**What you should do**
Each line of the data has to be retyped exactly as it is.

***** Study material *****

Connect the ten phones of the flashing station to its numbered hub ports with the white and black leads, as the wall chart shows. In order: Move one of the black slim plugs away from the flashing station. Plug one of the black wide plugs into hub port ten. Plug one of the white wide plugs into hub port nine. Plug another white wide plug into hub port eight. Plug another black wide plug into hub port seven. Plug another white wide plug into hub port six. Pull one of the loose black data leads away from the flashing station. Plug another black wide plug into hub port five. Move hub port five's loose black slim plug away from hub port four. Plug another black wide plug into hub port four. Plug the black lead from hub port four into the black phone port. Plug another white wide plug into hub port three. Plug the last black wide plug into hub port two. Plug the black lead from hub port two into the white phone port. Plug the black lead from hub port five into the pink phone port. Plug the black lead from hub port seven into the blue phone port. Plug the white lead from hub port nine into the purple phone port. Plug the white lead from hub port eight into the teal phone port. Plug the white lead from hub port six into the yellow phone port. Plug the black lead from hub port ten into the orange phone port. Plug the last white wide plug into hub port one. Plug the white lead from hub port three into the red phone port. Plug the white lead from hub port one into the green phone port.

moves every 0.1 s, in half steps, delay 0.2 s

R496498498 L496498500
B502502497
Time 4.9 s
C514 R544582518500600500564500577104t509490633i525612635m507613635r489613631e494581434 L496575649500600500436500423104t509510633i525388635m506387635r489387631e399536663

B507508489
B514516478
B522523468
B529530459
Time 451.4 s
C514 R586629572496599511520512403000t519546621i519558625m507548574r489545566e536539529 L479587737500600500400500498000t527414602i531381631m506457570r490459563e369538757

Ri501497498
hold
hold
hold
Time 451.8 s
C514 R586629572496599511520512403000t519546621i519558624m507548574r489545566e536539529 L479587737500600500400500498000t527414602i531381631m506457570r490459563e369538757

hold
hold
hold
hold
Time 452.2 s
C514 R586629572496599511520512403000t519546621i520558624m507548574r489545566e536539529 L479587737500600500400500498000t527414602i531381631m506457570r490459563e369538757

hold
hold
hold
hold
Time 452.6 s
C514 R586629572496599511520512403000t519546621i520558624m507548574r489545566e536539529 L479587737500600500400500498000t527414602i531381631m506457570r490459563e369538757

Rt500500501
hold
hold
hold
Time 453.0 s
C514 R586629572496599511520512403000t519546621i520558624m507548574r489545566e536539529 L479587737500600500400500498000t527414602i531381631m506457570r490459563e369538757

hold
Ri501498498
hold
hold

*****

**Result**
Connect the ten phones of the flashing station to its numbered hub ports with the white and black leads, as the wall chart shows. In order: Move one of the black slim plugs away from the flashing station. Plug one of the black wide plugs into hub port ten. Plug one of the white wide plugs into hub port nine. Plug another white wide plug into hub port eight. Plug another black wide plug into hub port seven. Plug another white wide plug into hub port six. Pull one of the loose black data leads away from the flashing station. Plug another black wide plug into hub port five. Move hub port five's loose black slim plug away from hub port four. Plug another black wide plug into hub port four. Plug the black lead from hub port four into the black phone port. Plug another white wide plug into hub port three. Plug the last black wide plug into hub port two. Plug the black lead from hub port two into the white phone port. Plug the black lead from hub port five into the pink phone port. Plug the black lead from hub port seven into the blue phone port. Plug the white lead from hub port nine into the purple phone port. Plug the white lead from hub port eight into the teal phone port. Plug the white lead from hub port six into the yellow phone port. Plug the black lead from hub port ten into the orange phone port. Plug the last white wide plug into hub port one. Plug the white lead from hub port three into the red phone port. Plug the white lead from hub port one into the green phone port.

moves every 0.1 s, in half steps, delay 0.2 s

R496498498 L496498500
B502502497
Time 4.9 s
C514 R544582518500600500564500577104t509490633i525612635m507613635r489613631e494581434 L496575649500600500436500423104t509510633i525388635m506387635r489387631e399536663

B507508489
B514516478
B522523468
B529530459
Time 451.4 s
C514 R586629572496599511520512403000t519546621i519558625m507548574r489545566e536539529 L479587737500600500400500498000t527414602i531381631m506457570r490459563e369538757

Ri501497498
hold
hold
hold
Time 451.8 s
C514 R586629572496599511520512403000t519546621i519558624m507548574r489545566e536539529 L479587737500600500400500498000t527414602i531381631m506457570r490459563e369538757

hold
hold
hold
hold
Time 452.2 s
C514 R586629572496599511520512403000t519546621i520558624m507548574r489545566e536539529 L479587737500600500400500498000t527414602i531381631m506457570r490459563e369538757

hold
hold
hold
hold
Time 452.6 s
C514 R586629572496599511520512403000t519546621i520558624m507548574r489545566e536539529 L479587737500600500400500498000t527414602i531381631m506457570r490459563e369538757

Rt500500501
hold
hold
hold
Time 453.0 s
C514 R586629572496599511520512403000t519546621i520558624m507548574r489545566e536539529 L479587737500600500400500498000t527414602i531381631m506457570r490459563e369538757

hold
Ri501498498
hold
hold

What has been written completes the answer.